Other than directly applying or modifying existed HV car-following models, a large amount of control theory based ACC algorithms are developed rapidly, which can be generally divided into three main categories: (i) optimal control with explicit objectives and hard constraints [11], [12], (ii) linear controllers [5], [13] and (iii) nonlinear controllers [14], [15]. The first type is usually implemented in a model predictive control (MPC) fashion [14], [16]–[20], which represents a series of control algorithms that use explicit process models to predict future responses of certain inputs. The MPC approach is attractive due to its flexibilities on objectives and constraints modelling. However, especially for constrained MPC, it does not guarantee feasible solutions and requires an efficient algorithm to solve the constrained optimization problem. Compared with MPC, objectives of unconstrained nonlinear and linear controllers are more fixed, and constraints are lack. Linear ACC controllers usually design the acceleration to be proportional to the spacing deviation and the relative speed with the predecessor, which are fast in computing and easier to apply in practice. Nonlinear controllers exist to depict some scenarios more precisely such as a mixed traffic environment consisting of AVs, HVs, and semi-autonomous vehicles while with the drawback of increasing calculation complexity [15]. In spite of the above-mentioned three categories of methods have both strengths and weaknesses, personalized preferences are barely considered in previous controller design. AVs are usually treated as simply homogenous.
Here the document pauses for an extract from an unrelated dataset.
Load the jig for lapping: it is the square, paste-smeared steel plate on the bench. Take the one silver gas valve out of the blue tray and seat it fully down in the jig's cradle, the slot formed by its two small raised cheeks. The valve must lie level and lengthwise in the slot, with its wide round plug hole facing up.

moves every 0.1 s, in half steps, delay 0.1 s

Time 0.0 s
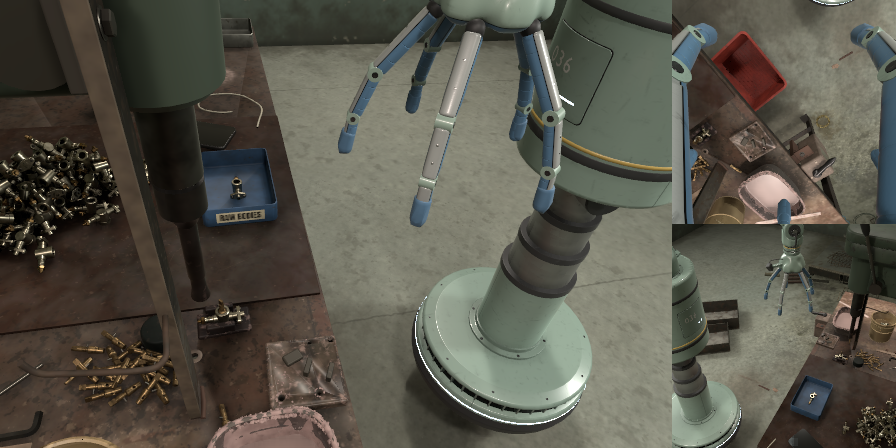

Even though AV can satisfy the driving automation requirement, personalized automation such as some certain driving styles, driver-based preferences, and driver patterns has rarely been considered inside the ACC design yet. As far as authors know, current ACC control algorithms cannot really incorporate users driving preference [21]. Besides, as AV’s market penetration grows gradually, the number of user-preferred settings can naturally diversify [22], [23]. Among all the personal settings, risk-taking preference, also known as risk-sensitivity, is an extremely important characteristic due to the fact that it has a close relationship with the safety of car-following behaviors and should be heterogeneous for different drivers depending on the states and current driving situations. Hence, it is necessary to fill the gap on risk-sensitive personalization interpreting in AV control to satisfied driver’s expectation better.
Additionally, comfort in AV control process is also critical. To avoid sudden starts and stops, expensive control strategy [23] which has an extra penalty on large control input (acceleration) can also help to smooth car-following behaviors based on different drivers’ preference. Hence, to increase the diversity of ACC controller behaviors, we present a personalized stochastic optimal control algorithm for AV. The developed ACC algorithm shed the light on diversifying drivers’ choices to satisfy the personal requirements, which gives two detailed contributions: Firstly, to show the functionality of being personalized in risk-sensitive preference, the control framework applies linear exponential-of-quadratic Gaussian (LEQG) (or risk sensitive linear quadratic) mechanism via extending LQG, in which the cost function is designed as an exponential form and involves a risk-sensitive parameter to interpret different willingness degrees to bear additional risk under mixed uncertainties [25]–[28]. As a result, various driving trajectories and behaviors are generated by the controller based on different sensitive parameter settings. Secondly, control comfort requirement in the control process is also incorporated via the relative magnitude settings on weight matrices, i.e., switching between expensive control mode and non-expensive control mode. These contributions in ACC design are innovative and important to becoming practical functions in ACC future industrialization. For verification, the presented controller is evaluated through several simulation experiments. The results show that the proposed controller can provide effective and convergent control as well as generate different trajectories for AVs with different risk preferences. The control framework has overall satisfying performances.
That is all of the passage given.